VirtualBox = Linux Nerd-level.
Parallels = Consumer-level.
VMware = Enterprise-level.
I've worked with all three for 8 years when compiling my software on different platforms.
VirtualBox:
+ Free
+ Generally good for a Linux guest-OS.
- Buggier on anything but a Linux host OS. Because most of its devs are Linux users.
- Ultra-slow filesystem I/O and graphics card emulation.
- Buggy graphics emulation, with tons of graphics corruption and video compositing errors in desktops that rely on OpenGL (like Ubuntu).
Parallels:
+ Far better than VirtualBox.
- Much lower 3D performance than VMware.
- Very annoying "toy-like" (consumer-grade) attempts to integrate the guest OS into the host OS; flooding your host OS with application shortcuts and file associations that open in the guest OS.
- I hated this product when I owned it for a few years. It's a toy.
VMware:
+ Far better than VirtualBox.
+ Far better than Parallels. The day I upgraded from Parallels to VMware was the best day of my life.
+ Super easy to install guest operating systems. Can even import from other virtualizers like VirtualBox.
+ Extremely good 3D performance (beats Parallels by 30-40%), and even has DirectX 10 emulation.
+ Extremely good filesystem I/O performance.
+ Extremely good networking performance.
+ Excellent graphics card emulation; zero graphical glitches or video compositing problems.

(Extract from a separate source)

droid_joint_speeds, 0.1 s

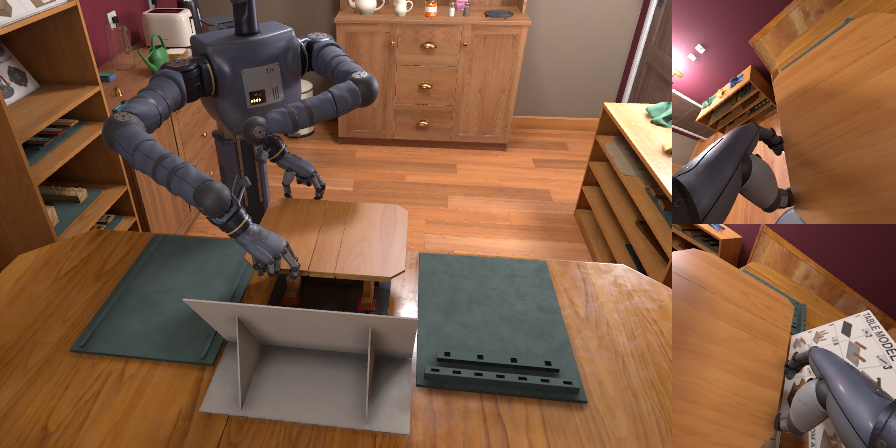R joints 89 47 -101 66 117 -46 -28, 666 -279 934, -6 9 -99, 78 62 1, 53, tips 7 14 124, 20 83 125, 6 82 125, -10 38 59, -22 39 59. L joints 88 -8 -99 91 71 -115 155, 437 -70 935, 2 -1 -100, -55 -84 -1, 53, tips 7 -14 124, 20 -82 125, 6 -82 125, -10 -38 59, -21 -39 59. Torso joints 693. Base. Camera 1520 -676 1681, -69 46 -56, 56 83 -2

+ You can choose how integrated you want your host-to-guest to be. Total isolation is possible.
+ For Linux guests, simply install the standardized "open-vm-desktop-tools" package. Their drivers are opensource and included in every distro. For other guests, just click "Install VMware Tools" in the app menu and it will mount an installer.
+ Capable of running multiple VMs simultaneously even on an old MacBook Pro 2010.
+ VMWare Fusion uses the exact same famous enterprise-grade engine as the VMWare Enterprise products.
+ You can attach your VMs to a virtual "VM-only network" so that they can connect to each other but not to the outside internet.
+ Drag and drop of files into and out of the VM. Can be disabled per-VM.
+ Copy and paste of clipboard into and out of VM. Can be disabled per-VM
+ Folder sharing. So you can have a totally isolated VM which just gets files from the host via a shared folder.
In short: Parallels is the consumer-oriented choice. VirtualBox is the nerd-oriented choice. And VMware is the enterprise-oriented choice with a consumer-friendly product using the same engine (VMware Fusion).
Get VMware Fusion for the enhanced performance and configurability and the full power of the VMware engine. You will love it! Here's a free 30 day trial:
https://my.vmware.com/en/web/vmware/info/slug/desktop_end_user_computing/vmware_fusion/8_0
Don't even bother trying Parallels unless you want slower, toylike, consumer oriented junk. Like I said, upgrading away from Parallels to VMware after years of Parallels was the best moment of my life. Better than when I had my first kid!